These dipsomaniacal, dysfunctional folks make the Wingfields of Tennessee Williams’ Glass Menagerie seem like the Brady Bunch by comparison. Assuming your family portrait doesn’t include a sadistic sorority sister, a mother on a ten year bender, an older brother who’s chosen to keep mom company and occasionally borrow her floral robes and an absentee father who has to fly half way around the world to try and sort out the whole squalid situation, then you’re bound to leave the theater a bit relieved and maybe even a tad smug about how the folks back home may be a little odd, but they’re not this messed up.
While That Face attempts to be a powerful and darkly comic look at an affluent English family in “freefall” i.e. falling apart at the tattered seams and torn scenery, the bad behavior and ensuing self loathing quickly becomes more tiresome than a Celeb Rehab marathon with laughs that are awkward at best and almost too few to mention. The fact that mum may, or may not, be eating cat food is more funny-strange than funny-ha ha, though she does have a mean meow.

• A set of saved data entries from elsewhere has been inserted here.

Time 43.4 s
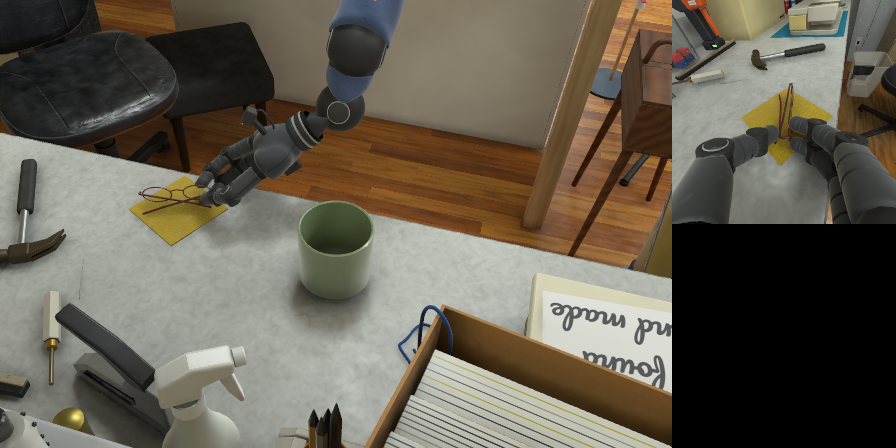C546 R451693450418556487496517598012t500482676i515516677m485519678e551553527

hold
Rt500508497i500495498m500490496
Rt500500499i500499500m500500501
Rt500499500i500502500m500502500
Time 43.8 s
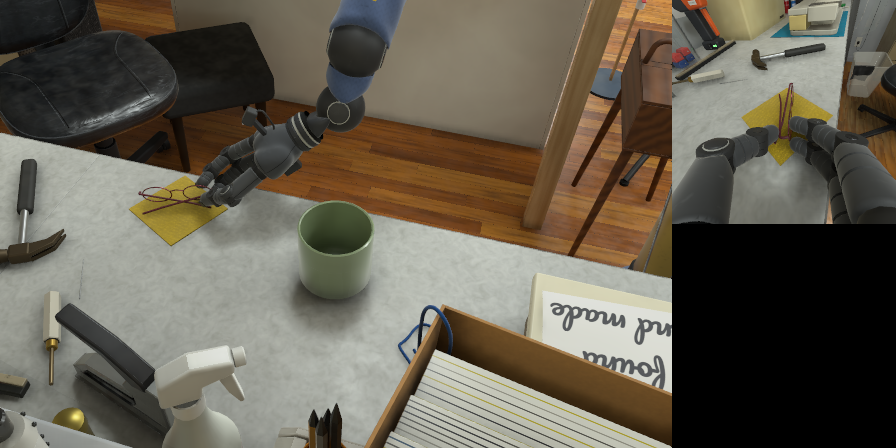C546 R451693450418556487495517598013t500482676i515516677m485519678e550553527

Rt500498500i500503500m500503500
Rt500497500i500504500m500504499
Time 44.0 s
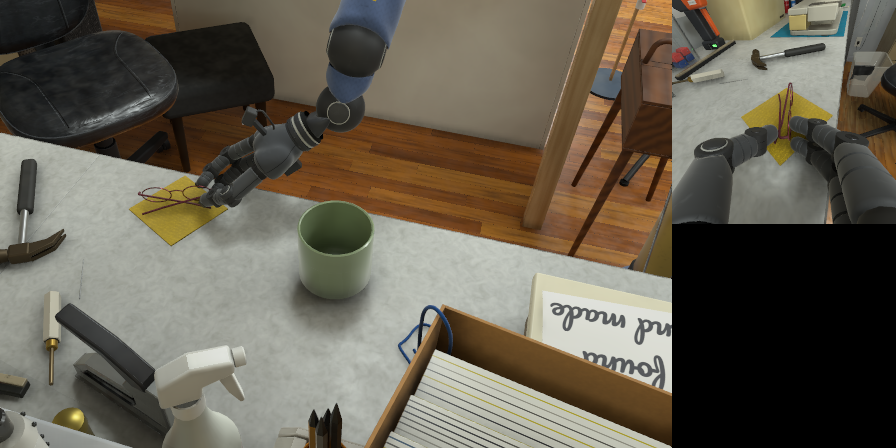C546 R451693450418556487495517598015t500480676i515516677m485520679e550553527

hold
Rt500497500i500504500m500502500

Somehow these emotionally overwrought exploits earned Miss Stenham a nomination for the Olivier award for Best New Play in London in 2009. The young playwright, she was 19 when the That Face first became a hit in 2007, shows much promise the script is in serious need of a third act, though to be honest, I was glad to get out when the getting was good.
That Face opens with teenage daughter Mia (Cristin Millioti) on the verge of being booted from boarding school for her part in the drugging and violent hazing of Alice (Maite Alina) her 13-year-old classmate. Dark, yes, but not even Tina Fey’s Mean Girls would find this funny. Next we meet Mia’s brother Henry (Christopher Abbott) a once promising student who has dropped out of school to try and care for his permanently hung over mother Martha (Laila Robins) who just wants to lay in bed with her son, drawing pictures and playing soldier games whilst resting up the evening’s debaucheries after which she promises to check into rehab.

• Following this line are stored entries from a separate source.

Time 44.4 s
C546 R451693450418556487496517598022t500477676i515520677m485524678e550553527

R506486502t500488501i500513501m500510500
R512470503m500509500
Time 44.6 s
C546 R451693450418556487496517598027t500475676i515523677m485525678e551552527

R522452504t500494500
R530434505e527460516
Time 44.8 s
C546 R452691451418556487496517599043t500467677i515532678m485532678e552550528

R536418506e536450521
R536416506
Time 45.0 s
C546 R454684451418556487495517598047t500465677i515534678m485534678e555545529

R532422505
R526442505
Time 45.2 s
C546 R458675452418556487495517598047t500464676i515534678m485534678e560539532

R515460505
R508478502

It’s a creepy though apparently not altogether new routine, at least until Hugh (Victor Slezak) the much dreaded dad shows up to try and sort out what the Hell has been going on while he’s been tending to business and his new family in Japan. It’s no wonder Hugh moved halfway around the world to try the family thing again, since clearly the first attempt didn’t take. At this point the future for the characters and the audience looks as bleak as the shredded clothes and empty bottle strewn bedroom where much of the dark drama, I mean comedy occurs.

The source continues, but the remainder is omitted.